Yemen's Prime Minister Mohammed Basindwa left Saudi Arabia Tuesday with a promise of support as his country seeks to end 10 months of turbulence by implementing a Gulf Arab peace plan, but without a concrete figure for any aid it would receive.

Certainly we have had a concrete commitment from the government of (King Abdullah) to provide Yemen with the support they feel is needed in this transitional period, said Foreign Minister Abubakr al-Qirbi, who is accompanying Basindwa on his tour of Gulf Arab capitals.

Asked if Saudi Arabia had put a figure on the amount of aid it would give, he added: Not yet, but I hope it will be soon.

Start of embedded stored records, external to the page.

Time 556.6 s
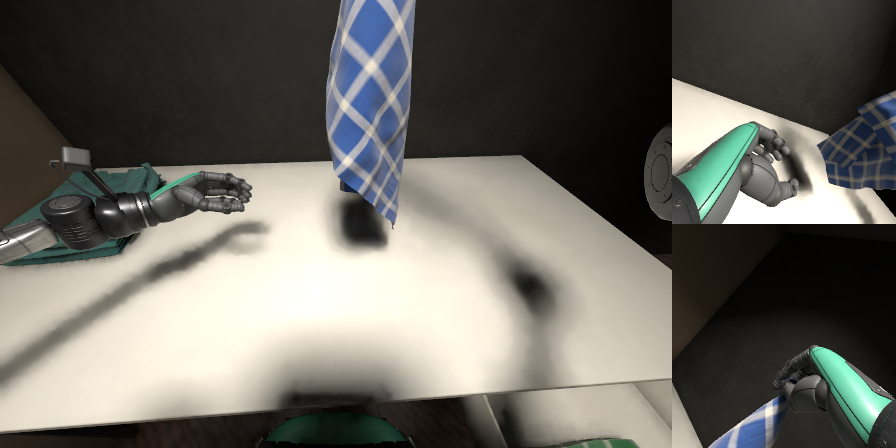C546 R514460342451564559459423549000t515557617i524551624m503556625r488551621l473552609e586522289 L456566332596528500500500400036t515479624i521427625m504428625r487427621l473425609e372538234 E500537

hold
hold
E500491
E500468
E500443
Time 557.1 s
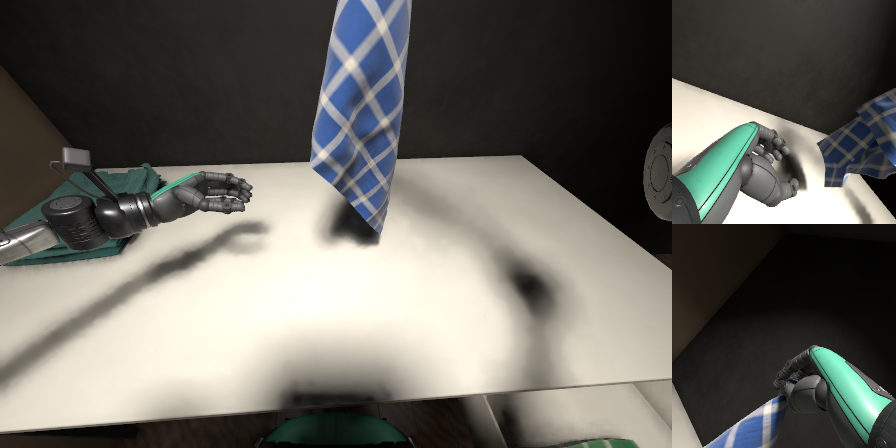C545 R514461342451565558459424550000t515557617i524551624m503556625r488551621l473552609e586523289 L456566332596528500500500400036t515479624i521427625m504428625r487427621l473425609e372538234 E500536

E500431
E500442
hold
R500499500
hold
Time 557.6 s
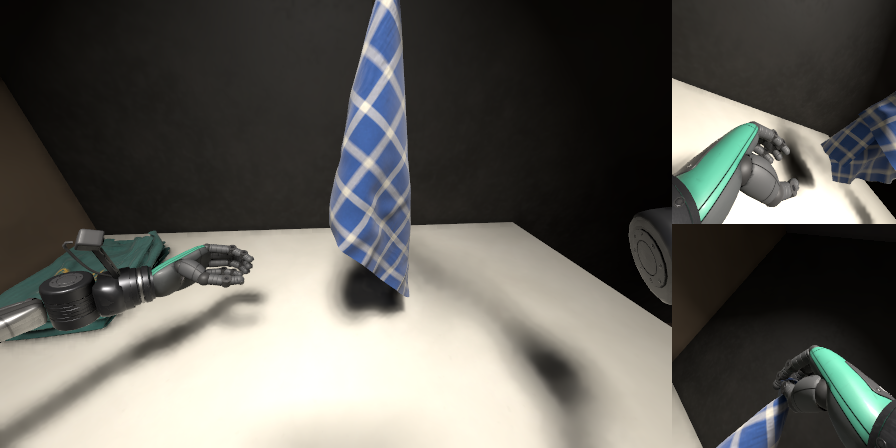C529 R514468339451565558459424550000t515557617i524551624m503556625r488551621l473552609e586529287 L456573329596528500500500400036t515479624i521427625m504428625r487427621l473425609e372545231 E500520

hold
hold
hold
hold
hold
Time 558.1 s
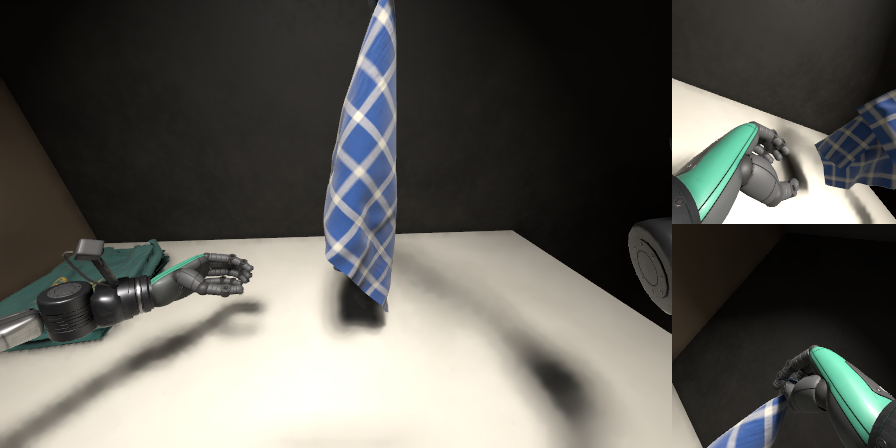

Basindwa met Saudi King Abdullah Monday.

Qirbi met Gulf Arab deputy finance ministers last month to discuss aid to Yemen, where President Ali Abdullah Saleh has agreed to step aside as part of a plan to end deadly clashes between his supporters, anti-government protesters and troops loyal to a dissident army general.

The Yemeni prime minister and foreign minister will meet other Gulf Arab leaders this week to talk about help for the impoverished Arabian Peninsula state which has become home to a deadly wing of al Qaeda.

Last month Saudi Arabia agreed to donate fuel to Yemen to prevent a shortage in the country provoking further violence.